The accusation hung in the air like smoke. Obito met Tsunade's gaze steadily, seeing the disgust there, the moral revulsion of someone confronting calculated evil.
"Yes," he said. "I used them all."
That was the truth they really wanted, wasn't it? Not the tactical details or strategic assessments, but the acknowledgment that every member of the Akatsuki had been a tool in his hands. Broken people that he had found and shaped and aimed at the world like weapons.
"Why?" The question came from Kakashi again, but this time it was quieter, more personal. "Why do any of it? What could possibly justify—"
"Nothing."
The word cut through whatever Kakashi had been about to say. Obito looked directly at his former teammate, seeing the boy he had once died for struggling with the monster he had become.
"Nothing justifies what I did," he continued. "No trauma, no manipulation, no grand vision of a better world. I made choices, and people died because of them. That's the only truth that matters."

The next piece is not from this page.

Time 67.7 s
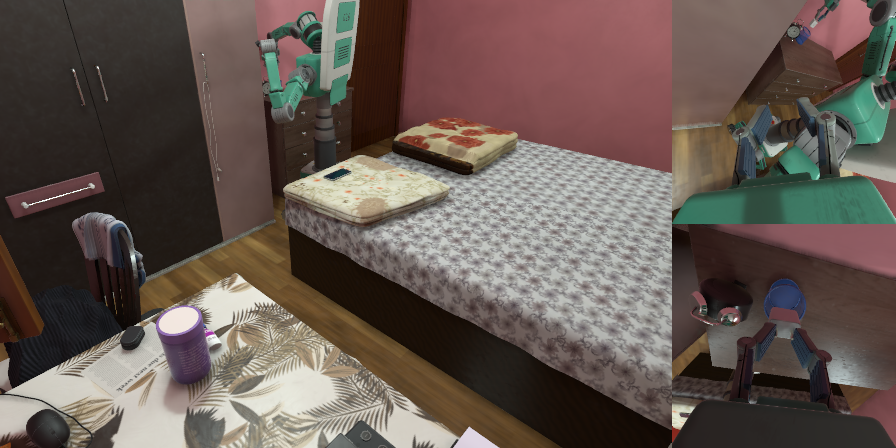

The silence that followed was deafening. They had come prepared to extract information from a reluctant prisoner, and instead they had found someone ready to confess to sins they hadn't even known to ask about.
It was Inoichi who finally broke the silence. "We'll need more detailed intelligence about hidden bases, remaining resources, potential cells operating independently."
"I'll give you everything," Obito said. "Locations, codes, contacts. Whatever you need to clean up the mess I made."
As the interrogation continued into the afternoon, Obito found himself strangely relieved by the process. Each secret revealed was a weight lifted, each confession a step away from the shadows he had lived in for so long. He was dismantling the architecture of his own evil, piece by piece, detail by detail.
But he could see in their faces that his cooperation wasn't making this easier for them. If anything, it was worse. A defiant enemy could be hated cleanly. A remorseful one raised uncomfortable questions about justice, mercy, and what to do with monsters who insisted on being human.
By the time they finished, the sun was setting outside the reinforced window. Obito had given them enough intelligence to hunt down every remaining Akatsuki safe house, every hidden cache of weapons and resources, every contact who might still be operating under his old orders.
He had, in essence, completed the destruction of everything he had built.
As they prepared to leave, Kakashi lingered by his chair. For a moment, Obito thought his former teammate might say something—offer forgiveness, express hatred, demand explanations that couldn't be reduced to tactical intelligence.
Instead, Kakashi simply looked at him for a long moment, and then walked away.
Obito sat alone in the emptying room, watching the last light fade from the window, and tried to decide if the hollow feeling in his chest was regret or relief.